NDSolve divide-by-zero trouble

Determining n'[r] from

Solve[eulerEq, Derivative[1][n][r]][[1, 1, 2]]
(* -((2 n[r] (-1 + r^3 n[r]^2))/(r (-1 + r^4 n[r]^(12/5)))) *)

we see that it is indeterminate at r = 1, and it is for this reason that NDSolve fails there. Nonetheless, the limiting value can be obtained as follows,

Limit[% /. n[r] -> 1 + a (r - 1), r -> 1]
(* -((5 (3 + 2 a))/(10 + 6 a)) *)
sl = Solve[% == a]
(* {{a -> 1/6 (-10 - Sqrt[10])}, {a -> 1/6 (-10 + Sqrt[10])}} *)

and used to define boundary conditions very near r = 1.

dr = .0001;
s1 = NDSolveValue[{eulerEq, n[1 + dr] == 1 + dr a /. First[sl]}, n, {r, 1 + dr, 10}];
s2 = NDSolveValue[{eulerEq, n[1 + dr] == 1 + dr a /. Last[sl]}, n, {r, 1 + dr, 10}];
s3 = NDSolveValue[{eulerEq, n[1 - dr] == 1 - dr a /. First[sl]}, n, {r, .5, 1 - dr}];
s4 = NDSolveValue[{eulerEq, n[1 - dr] == 1 - dr a /. Last[sl]}, n, {r, .5, 1 - dr}];

p1 = Plot[{s1[r], s2[r]}, {r, 1 + dr, 10}, PlotRange -> {{0, 10}, {0, 5}}];
p3 = Plot[{s3[r], s4[r]}, {r, .5, 1 - dr}, PlotRange -> {{0, 10}, {0, 5}}];
Show[p1, p3, AxesLabel -> {r, n}]

enter image description here


bbgodfrey has already given a good answer, here's just a not that rigorous but cheap and accurate enough way to resolve the problem:

S = NDSolveValue[{eulerEq, n@1 == 1 + #}, n[r], {r, 0.5, 10}, 
    Method -> "StiffnessSwitching"] & /@ ({1, -1} $MachineEpsilon)

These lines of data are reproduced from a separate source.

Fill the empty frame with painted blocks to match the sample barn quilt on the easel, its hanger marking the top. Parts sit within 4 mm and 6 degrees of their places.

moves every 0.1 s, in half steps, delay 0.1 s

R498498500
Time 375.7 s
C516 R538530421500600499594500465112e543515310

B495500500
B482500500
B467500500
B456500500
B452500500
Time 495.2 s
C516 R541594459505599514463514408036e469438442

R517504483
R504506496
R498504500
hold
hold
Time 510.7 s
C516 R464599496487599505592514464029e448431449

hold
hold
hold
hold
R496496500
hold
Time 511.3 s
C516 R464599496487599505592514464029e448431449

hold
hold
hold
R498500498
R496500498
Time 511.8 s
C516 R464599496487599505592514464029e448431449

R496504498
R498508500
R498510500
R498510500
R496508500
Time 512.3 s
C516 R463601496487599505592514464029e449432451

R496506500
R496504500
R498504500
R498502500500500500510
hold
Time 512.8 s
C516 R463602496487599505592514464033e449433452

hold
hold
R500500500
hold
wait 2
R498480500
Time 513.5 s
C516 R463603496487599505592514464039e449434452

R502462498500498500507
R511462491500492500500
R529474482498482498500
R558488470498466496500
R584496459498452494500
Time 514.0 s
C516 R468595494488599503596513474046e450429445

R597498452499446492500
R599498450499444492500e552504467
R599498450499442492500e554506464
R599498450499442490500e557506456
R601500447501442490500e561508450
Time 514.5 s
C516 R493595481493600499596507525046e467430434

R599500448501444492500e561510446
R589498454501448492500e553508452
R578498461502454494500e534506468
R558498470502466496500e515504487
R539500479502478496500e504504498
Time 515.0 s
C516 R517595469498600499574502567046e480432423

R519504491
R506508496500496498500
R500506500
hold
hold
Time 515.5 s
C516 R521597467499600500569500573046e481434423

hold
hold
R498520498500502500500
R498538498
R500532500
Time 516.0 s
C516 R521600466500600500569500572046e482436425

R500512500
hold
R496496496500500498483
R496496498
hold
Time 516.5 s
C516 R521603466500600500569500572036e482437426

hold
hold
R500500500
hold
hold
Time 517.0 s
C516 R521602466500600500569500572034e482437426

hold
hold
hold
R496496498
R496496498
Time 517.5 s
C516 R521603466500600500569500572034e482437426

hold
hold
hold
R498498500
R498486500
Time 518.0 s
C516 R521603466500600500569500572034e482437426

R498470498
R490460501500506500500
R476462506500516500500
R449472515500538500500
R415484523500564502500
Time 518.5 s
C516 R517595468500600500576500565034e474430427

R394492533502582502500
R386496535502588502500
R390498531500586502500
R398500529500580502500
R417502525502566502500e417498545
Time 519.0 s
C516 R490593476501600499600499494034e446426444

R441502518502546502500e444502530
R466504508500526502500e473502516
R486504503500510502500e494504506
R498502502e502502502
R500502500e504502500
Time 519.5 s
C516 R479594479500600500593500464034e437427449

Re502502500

Plot[S, {r, 0.5, 10}, PlotRange -> All]

enter image description here


Using the limiting values from bbgodfrey's answer, we can take a more direct approach with NDSolve using "EquationSimplification" -> "Residual":

sol = Join @@@
       (NDSolve[{eulerEq, initcond, n'[1] == #}, 
         n[r], {r, 0.5, 10},
         Method -> {"EquationSimplification" -> "Residual"}] & /@
          {1/6 (-10 + Sqrt[10]), 1/6 (-10 - Sqrt[10])});

Plot[n[r] /. sol // Evaluate, {r, 0.5, 10}, PlotRange -> All, 
 AxesOrigin -> {0, 0}]

Mathematica graphics